On the way to Rivendell:
*The hobbits start to set up a camp*
ARAGORN: Gentlemen, we do not stop till nightfall.
PIPPIN: What about breakfast?
ARAGORN: You already had it.
PIPPIN: We had one, yes. But what about SECOND breakfast?
MERRY: I don't think he knows about second breakfast, Pip.
PIPPIN: What about elevensies? Lunch? Afternoon tea? Dinner? Supper? He knows about them, right?
MERRY: I wouldn't count on that... *tap tap*
At the Prancing Pony:
PIPPIN: What's that?
MERRY: This, my friend, is a pint.
PIPPIN: It comes in pints?? I'm getting one.
SAM: But you have a whole half already!
In the Council of Elrond:
*The Fellowship's been made and Merry & Pippin think they're been left behind*
MERRY: Hoy, we're coming too! You'll have to send us home tied up in a sack to stop us.

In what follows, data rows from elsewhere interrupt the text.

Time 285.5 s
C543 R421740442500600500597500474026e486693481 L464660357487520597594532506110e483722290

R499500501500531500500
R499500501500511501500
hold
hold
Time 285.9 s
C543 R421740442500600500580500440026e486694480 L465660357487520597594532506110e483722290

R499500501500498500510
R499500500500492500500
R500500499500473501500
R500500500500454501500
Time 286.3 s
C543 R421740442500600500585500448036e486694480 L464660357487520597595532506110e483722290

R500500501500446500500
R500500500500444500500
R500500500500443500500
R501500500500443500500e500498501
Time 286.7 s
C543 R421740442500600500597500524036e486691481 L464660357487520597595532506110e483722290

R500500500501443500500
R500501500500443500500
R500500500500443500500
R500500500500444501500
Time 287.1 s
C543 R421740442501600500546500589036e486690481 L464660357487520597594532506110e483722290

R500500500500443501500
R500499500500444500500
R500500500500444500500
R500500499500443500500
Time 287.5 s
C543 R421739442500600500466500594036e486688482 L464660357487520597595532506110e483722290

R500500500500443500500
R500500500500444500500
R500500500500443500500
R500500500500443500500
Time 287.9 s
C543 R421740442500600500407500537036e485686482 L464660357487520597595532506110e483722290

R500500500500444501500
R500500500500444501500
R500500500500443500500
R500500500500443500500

PIPPIN: Anyway, you need people of intelligence on this sort of... mission. Quest. Thing.
MERRY: Well, that rules you out, Pip.
At Bilbo's birthday party:
*Pippin looks for a firework from Gandalf's stash, finds one he thinks is fine and shows it to Merry*
MERRY: No, no, no. The BIG one, the BIG one!

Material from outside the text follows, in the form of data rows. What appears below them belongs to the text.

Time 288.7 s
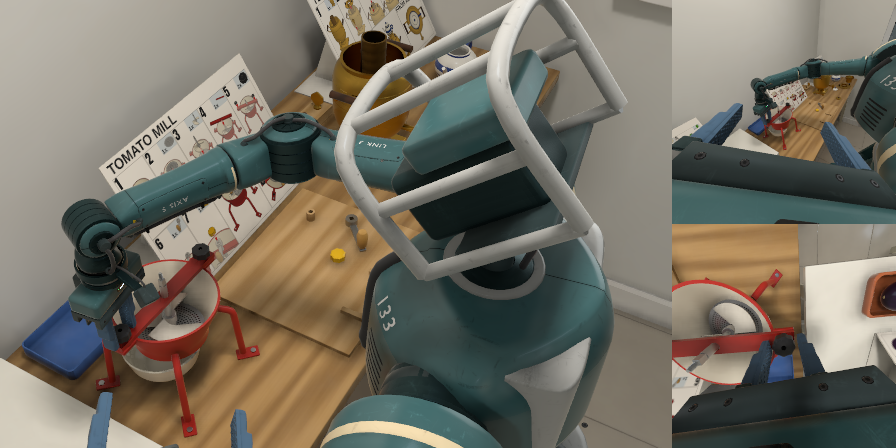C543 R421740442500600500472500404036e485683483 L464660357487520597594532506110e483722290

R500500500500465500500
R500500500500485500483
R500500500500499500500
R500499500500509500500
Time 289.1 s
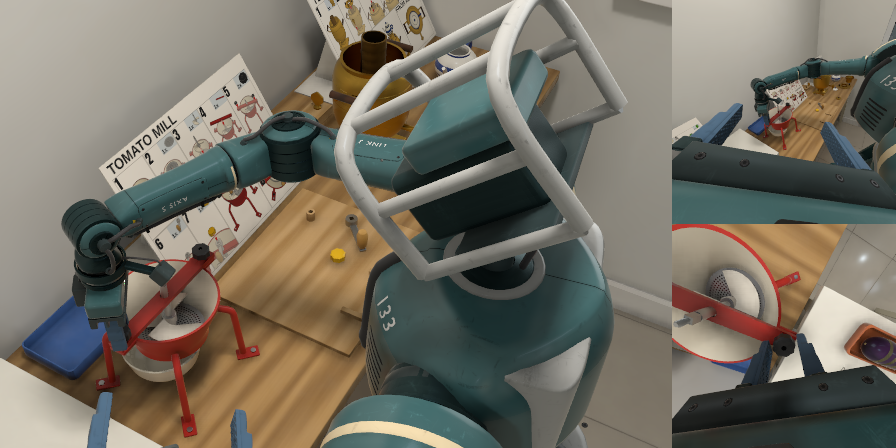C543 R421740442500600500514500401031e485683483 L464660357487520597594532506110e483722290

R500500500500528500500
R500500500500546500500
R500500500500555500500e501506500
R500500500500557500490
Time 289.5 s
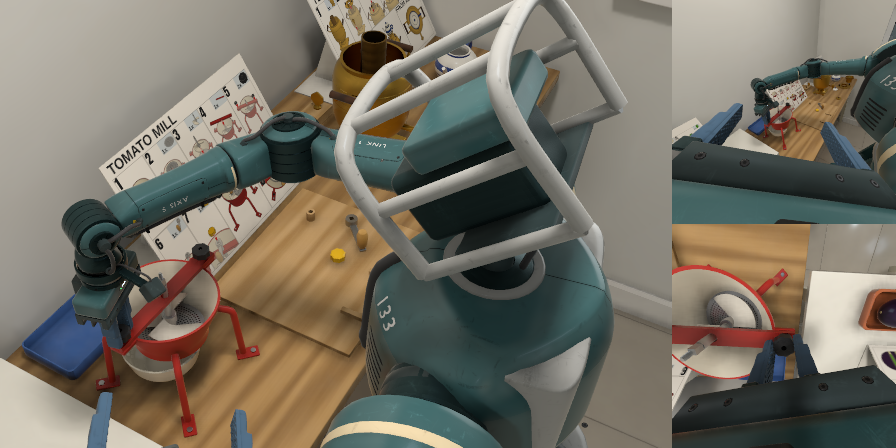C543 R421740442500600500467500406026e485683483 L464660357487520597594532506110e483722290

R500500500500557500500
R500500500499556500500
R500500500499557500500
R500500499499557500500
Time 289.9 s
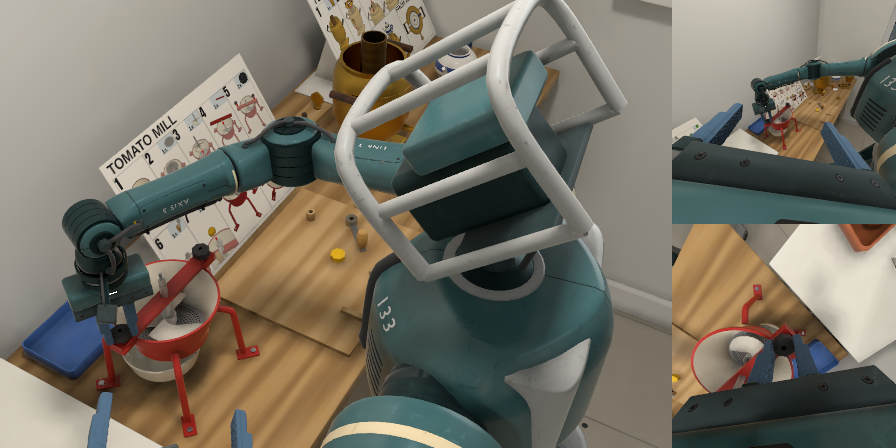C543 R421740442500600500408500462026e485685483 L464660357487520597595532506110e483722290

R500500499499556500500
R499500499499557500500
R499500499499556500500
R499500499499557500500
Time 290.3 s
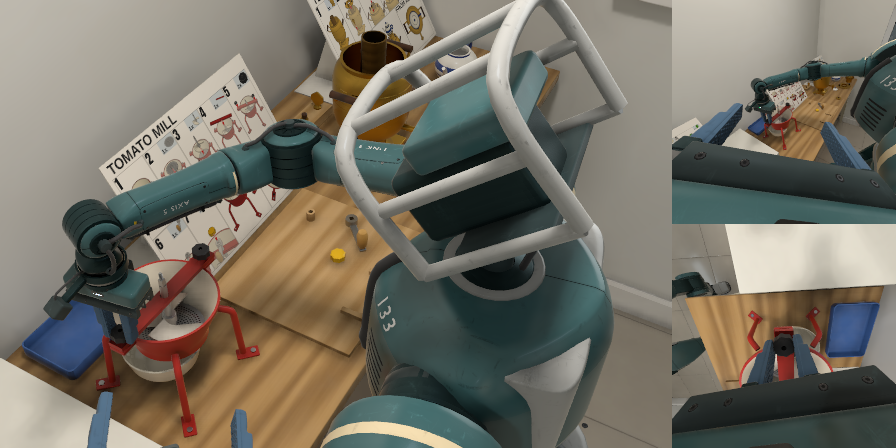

In farmer Maggot's fields:
*The hobbits are running for their lives*
MERRY: I don't know why's he so upset. It's only a couple of carrots.
PIPPIN: And some cabbages. And, and those three bags of potatos that had been left last week. And then the mushrooms, the week before.
MERRY: Yes, Pippin. My point is: he's clearly overreacting.